6. Don’t be afraid to express concern
If you notice someone using drugs or alcohol more than usual or in a dangerous way, or if you notice other things such as eating changes or new wounds on their body, checking in with them could be life-saving. These types of changes are not only a sign that someone may be facing a mental health or behavioral health disorder, they are also a risk factor and warning sign of suicide. Don’t be afraid to tell someone what you are noticing, see if they need help, and help them find resources. Your school’s counseling center may be able to provide specific guidance for you.

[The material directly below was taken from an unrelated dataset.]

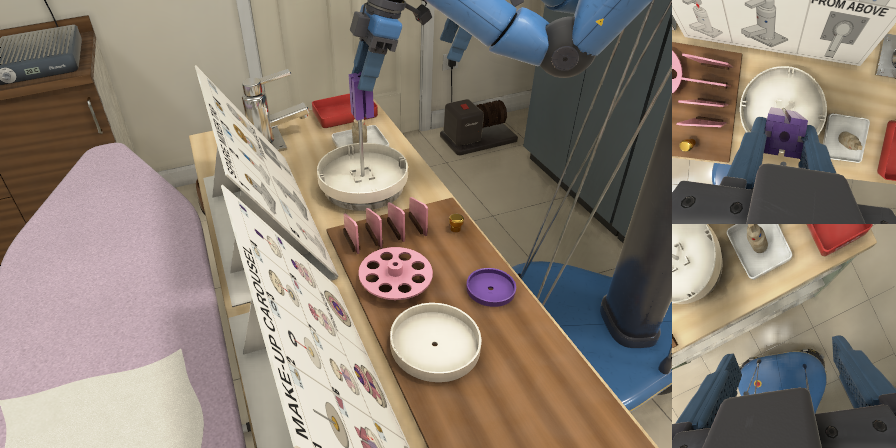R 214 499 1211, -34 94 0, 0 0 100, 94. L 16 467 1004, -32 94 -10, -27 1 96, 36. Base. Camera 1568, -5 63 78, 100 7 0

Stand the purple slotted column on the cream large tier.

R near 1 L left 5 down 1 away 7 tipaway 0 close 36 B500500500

7. Have substance-free options
It’s important to recognize that substances are often part of Greek Life experiences. Alcohol shows up at parties, formals, and post-meeting dinners. Marijuana makes its way around a campfire at a reunion. It’s important to be mindful of how often substances are appearing, and if all social interactions include them. Are there any social events that are substance-free? Are you perhaps leaving a member out who might not want to be around substances? While this is not a recommendation to try to make everything substance-free, it is a prompt to think about how often substances are part of the social event, and if people are aware ahead of time that they will be there.
8. Listen to stories and recognize strengths
If people are sharing about their recovery journeys, listen non-judgmentally and honor the vulnerable space that you have been invited into. While people in recovery face many challenges, they have also overcome great obstacles. This strength is an asset to them and their communities.
Just like everyone else, people in recovery need support and other people. This year, I hope you take time to consider how you can better support people in recovery in your chapter and on your campus.